My assumption is that he's been here forever, but when we get to talking, through my initiative and not his, I learn that he's been here only three days and it's his first time in this part of the world. He's come here to learn to surf. Maybe this deep cool is a surfer thing, or a people-driven-to-learn-to-surf thing.

Rince explains how he's just flown from Hochi Minh City after a month-long motor bike journey from Hanoi.

"When you travel for a month, then you don't have to worry," he says. "If tomorrow you don't do anything, if you want to lie in bed all day, that's OK."

When I ask him if he was ever afraid while making his trip, he says that the Vietnamese are the kindest people he'd ever met. And in some rural parts he travelled through, they'd never even seen a white person.

"The world is a playground," he says.

Is this the wisdom of being 25, or will Rince always see life in this way?

When I was 19, fuelled on books like "On the Road" and "Fear and Loathing in Las Vegas," all that desire for play, experience – everything at once – exploded in me in the form of a Greyhound bus trip across North America, from Montreal to LA with my friend Avi. It took us a month to get there and a month to get back. It was my world-is-a-playground moment and I was not afraid. Not really. Whether I was sleeping in a field in New Mexico or hitchhiking on the back of a pickup truck in the rain, there was a romance there, a story I was looking forward to telling that diluted the fear. I was in tune with the uniqueness of every place I went to, the uniqueness of each moment. The smell of a hotel lobby in Cheyenne reminded me of a soap I'd smelled in childhood. Everything felt special. Every new thought was immediately catalogued in a notebook. What happened to me? As an adult I stopped seeing the world as a playground. I came to see life as days you try your best to get through with as little pain to yourself and others as possible.

I remember how in "On the Road," Sal Paradise and his friends spoke of those squares who worry the whole trip about where they're going to eat, where they're going to sleep while they, the original hipsters, just knew they'd be OK, that those things always just take care of themselves. That that was inevitable. When I read the book at 18 I felt I knew this and never thought I could forget it, that I could never be one of those squares. Now of course, I see Sal and his buddies as a bunch of mooches, the kinds of guys who didn't have to worry because they probably had a friend like me somewhere, built for responsibility and worry, with a couch to crash on and a fridge full of groceries.

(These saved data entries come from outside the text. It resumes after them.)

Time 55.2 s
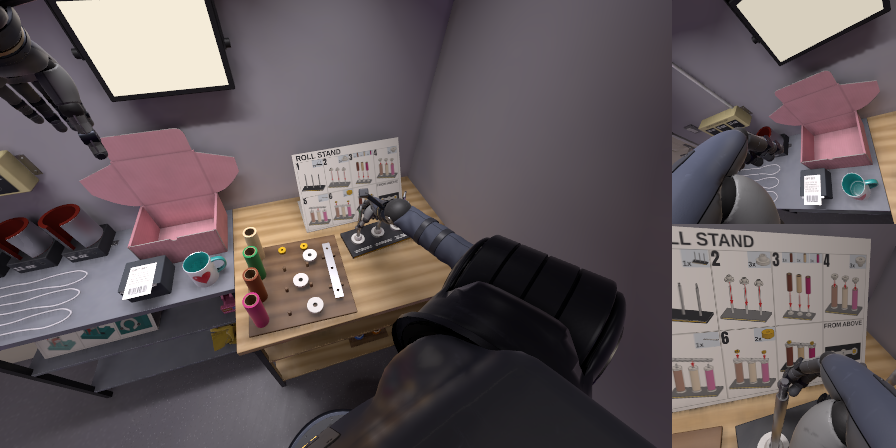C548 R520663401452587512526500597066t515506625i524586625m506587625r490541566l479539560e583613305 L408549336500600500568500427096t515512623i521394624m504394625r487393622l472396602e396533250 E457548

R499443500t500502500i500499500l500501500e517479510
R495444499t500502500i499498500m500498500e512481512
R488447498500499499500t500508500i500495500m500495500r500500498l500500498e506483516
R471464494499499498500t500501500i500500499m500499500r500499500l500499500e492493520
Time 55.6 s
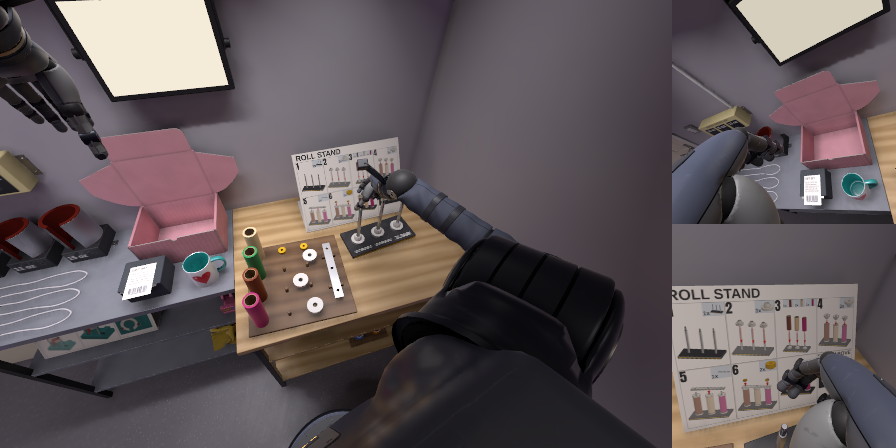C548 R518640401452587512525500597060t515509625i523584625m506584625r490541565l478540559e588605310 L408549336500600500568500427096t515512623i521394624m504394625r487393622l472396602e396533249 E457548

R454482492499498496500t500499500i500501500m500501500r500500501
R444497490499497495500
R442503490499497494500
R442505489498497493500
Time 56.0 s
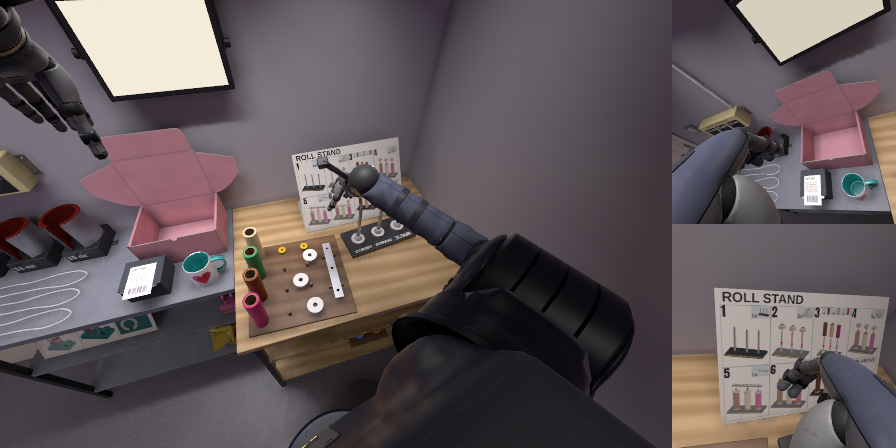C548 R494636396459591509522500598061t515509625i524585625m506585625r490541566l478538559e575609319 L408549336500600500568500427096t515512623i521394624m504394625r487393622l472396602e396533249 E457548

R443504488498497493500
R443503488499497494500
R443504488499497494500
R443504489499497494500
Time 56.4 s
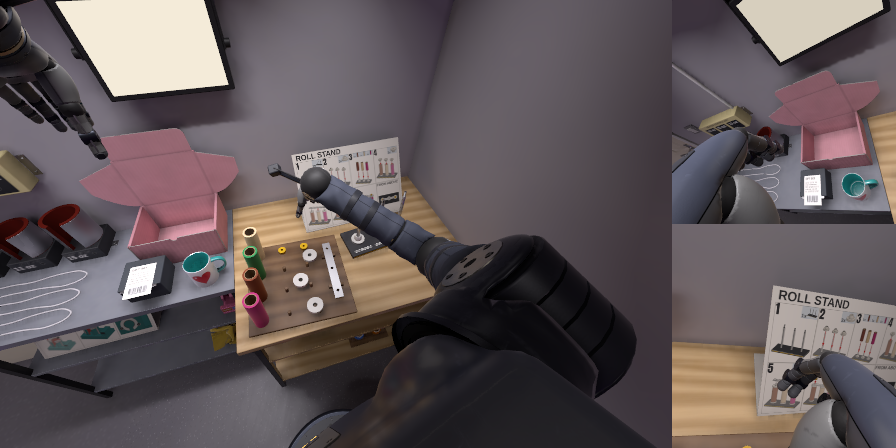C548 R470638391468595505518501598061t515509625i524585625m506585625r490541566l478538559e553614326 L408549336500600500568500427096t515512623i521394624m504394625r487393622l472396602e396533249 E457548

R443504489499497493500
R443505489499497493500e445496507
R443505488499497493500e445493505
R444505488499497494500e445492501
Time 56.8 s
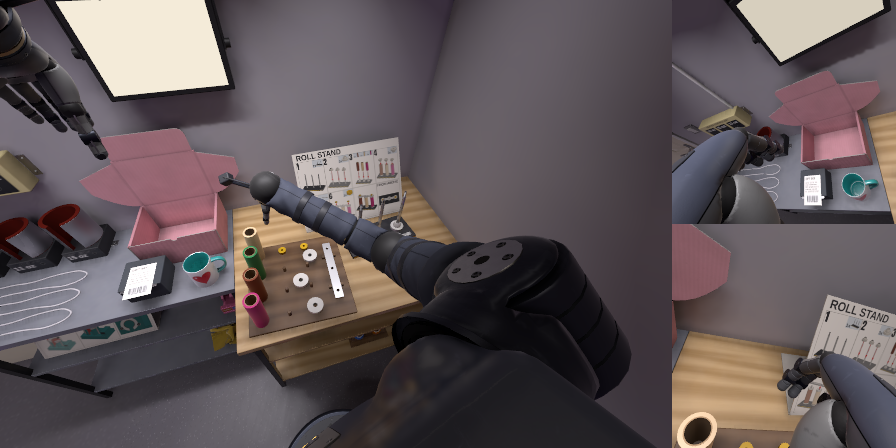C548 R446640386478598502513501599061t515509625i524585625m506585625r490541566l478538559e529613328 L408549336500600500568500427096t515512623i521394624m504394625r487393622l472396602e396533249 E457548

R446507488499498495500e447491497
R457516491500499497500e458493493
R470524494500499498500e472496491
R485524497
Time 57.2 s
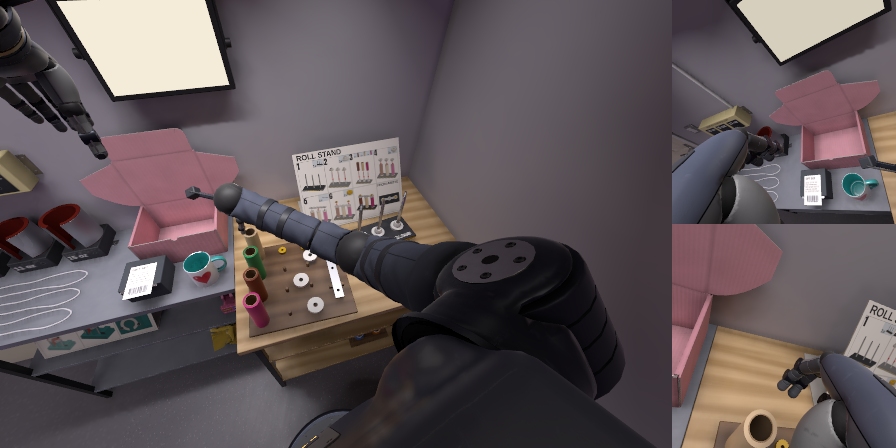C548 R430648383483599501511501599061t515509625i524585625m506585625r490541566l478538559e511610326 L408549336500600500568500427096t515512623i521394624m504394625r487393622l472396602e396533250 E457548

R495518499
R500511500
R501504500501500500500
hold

I am reminded of DH Lawrence's description of Starbuck from "Moby Dick": "dependable, reliable – in other words, afraid." What a brilliantly nonjudgmental way of putting it. Being dependable isn't all bad, but it can be a drag.

Meeting Rince makes me feel like maybe I shouldn't be so worried and afraid all the time. And even as I think this, I can't let go of my undying, hardwired and ingrained belief in the ironic workings of the universe within which I live, a place where even considering such a thing will have irritated the evil eye, ensuring I will now be mugged and left for dead in an alley.

When Rince and I part, I walk to the beach, and along the way, something that looks like a large cockroach scurries across my path. Again I feel the familiar sensation of my stomach tightening and I embrace it – a Buddhist bell calling me back to my true self. I struggle to see the truth, the beauty, the me-ness in mistaking a date pit, blowing in the wind, for a bug.